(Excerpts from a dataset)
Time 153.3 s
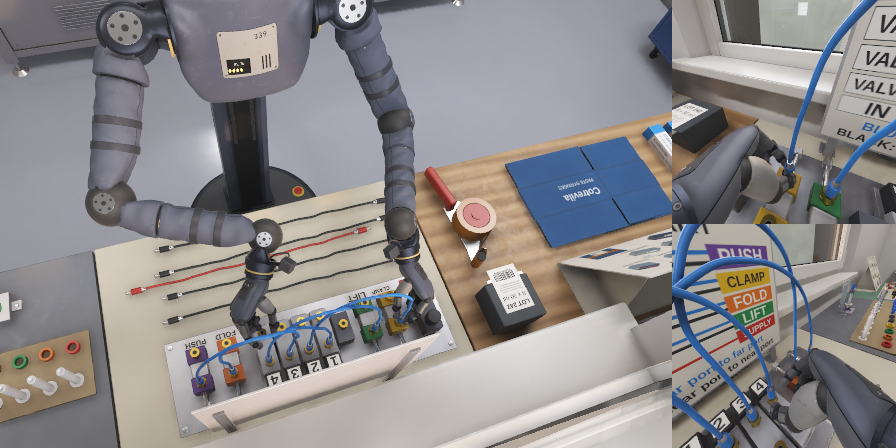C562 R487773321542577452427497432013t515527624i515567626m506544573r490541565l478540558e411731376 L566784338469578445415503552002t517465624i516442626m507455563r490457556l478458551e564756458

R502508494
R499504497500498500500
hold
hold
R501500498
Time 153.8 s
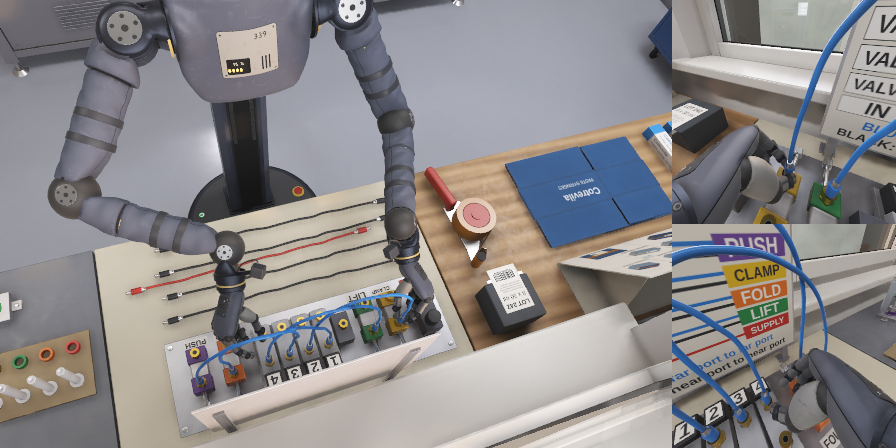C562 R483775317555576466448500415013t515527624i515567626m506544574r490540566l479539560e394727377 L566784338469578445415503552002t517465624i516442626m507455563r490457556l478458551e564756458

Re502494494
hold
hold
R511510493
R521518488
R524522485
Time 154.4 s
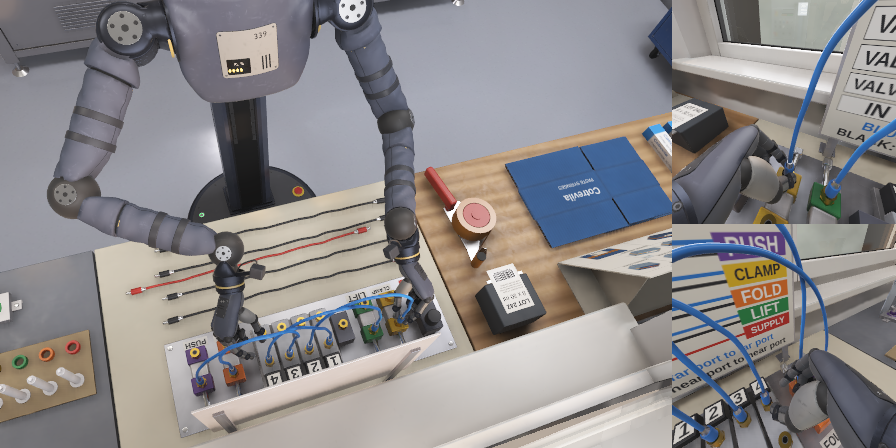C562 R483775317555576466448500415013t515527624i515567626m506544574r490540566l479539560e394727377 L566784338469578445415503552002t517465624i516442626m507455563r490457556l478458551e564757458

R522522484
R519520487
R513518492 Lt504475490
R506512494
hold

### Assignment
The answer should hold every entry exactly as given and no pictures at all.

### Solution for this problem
Time 153.3 s
C562 R487773321542577452427497432013t515527624i515567626m506544573r490541565l478540558e411731376 L566784338469578445415503552002t517465624i516442626m507455563r490457556l478458551e564756458

R502508494
R499504497500498500500
hold
hold
R501500498
Time 153.8 s
C562 R483775317555576466448500415013t515527624i515567626m506544574r490540566l479539560e394727377 L566784338469578445415503552002t517465624i516442626m507455563r490457556l478458551e564756458

Re502494494
hold
hold
R511510493
R521518488
R524522485
Time 154.4 s
C562 R483775317555576466448500415013t515527624i515567626m506544574r490540566l479539560e394727377 L566784338469578445415503552002t517465624i516442626m507455563r490457556l478458551e564757458

R522522484
R519520487
R513518492 Lt504475490
R506512494
hold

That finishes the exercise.